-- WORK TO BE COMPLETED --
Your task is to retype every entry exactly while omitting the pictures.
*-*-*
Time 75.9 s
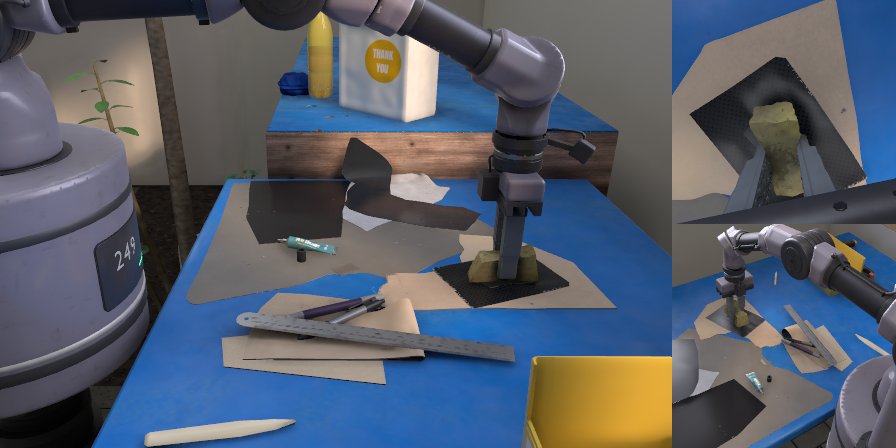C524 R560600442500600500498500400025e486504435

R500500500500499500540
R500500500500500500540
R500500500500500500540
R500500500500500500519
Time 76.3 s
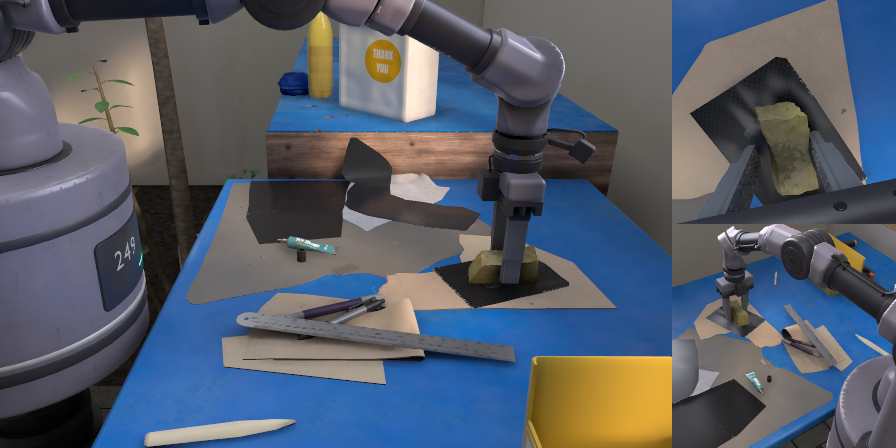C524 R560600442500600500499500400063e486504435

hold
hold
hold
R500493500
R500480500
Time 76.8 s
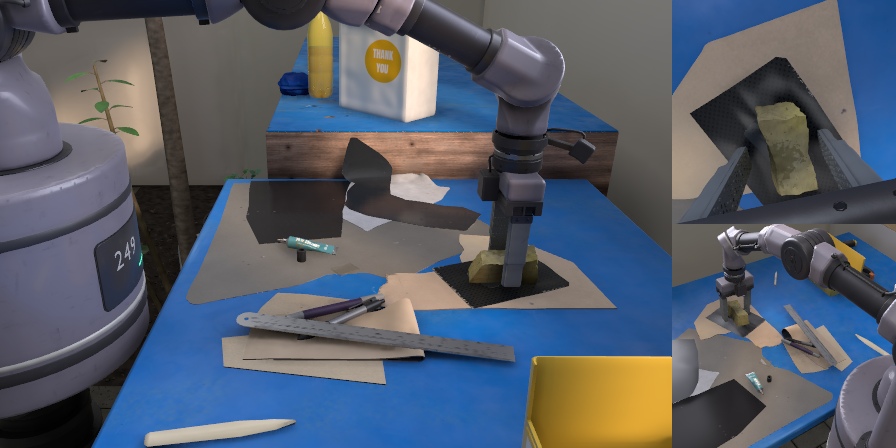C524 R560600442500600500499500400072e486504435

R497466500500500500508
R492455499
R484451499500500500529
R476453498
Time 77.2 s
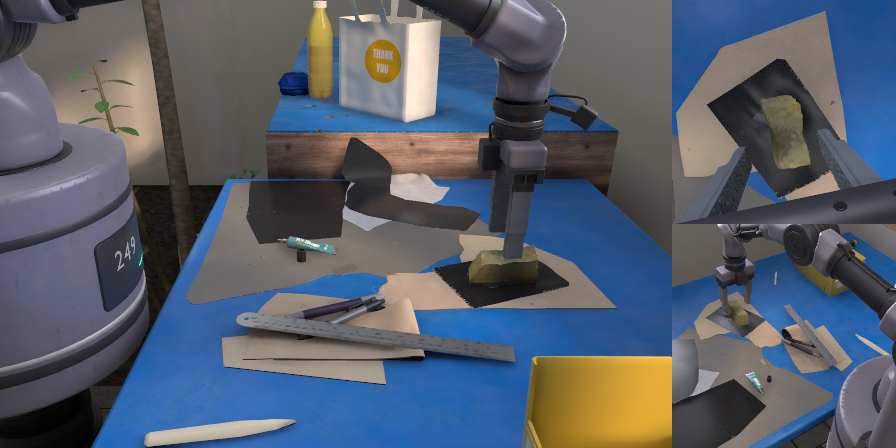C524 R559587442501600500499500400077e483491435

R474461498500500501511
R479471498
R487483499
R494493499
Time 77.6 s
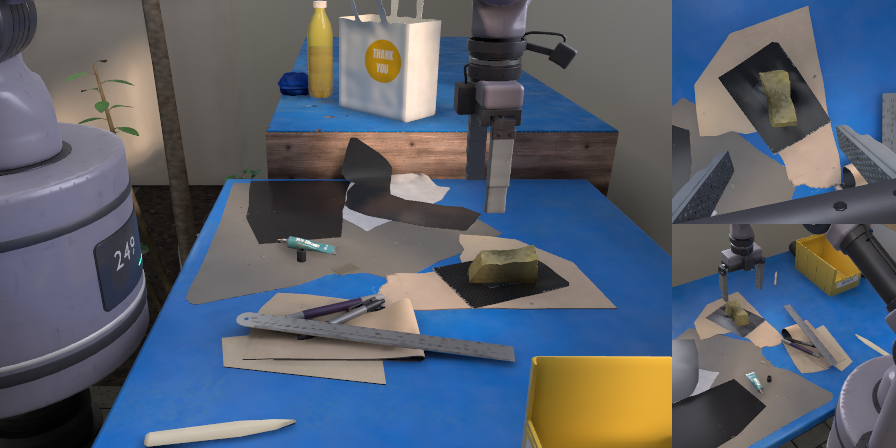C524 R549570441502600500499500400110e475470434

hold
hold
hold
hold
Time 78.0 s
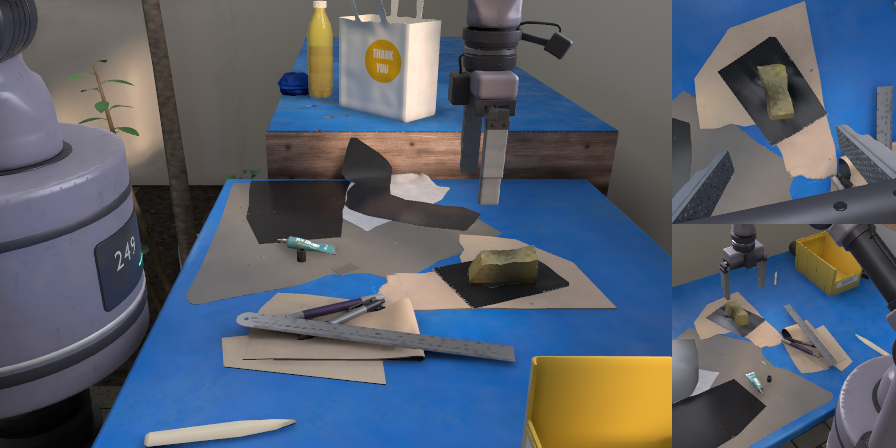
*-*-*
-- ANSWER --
Time 75.9 s
C524 R560600442500600500498500400025e486504435

R500500500500499500540
R500500500500500500540
R500500500500500500540
R500500500500500500519
Time 76.3 s
C524 R560600442500600500499500400063e486504435

hold
hold
hold
R500493500
R500480500
Time 76.8 s
C524 R560600442500600500499500400072e486504435

R497466500500500500508
R492455499
R484451499500500500529
R476453498
Time 77.2 s
C524 R559587442501600500499500400077e483491435

R474461498500500501511
R479471498
R487483499
R494493499
Time 77.6 s
C524 R549570441502600500499500400110e475470434

hold
hold
hold
hold
Time 78.0 s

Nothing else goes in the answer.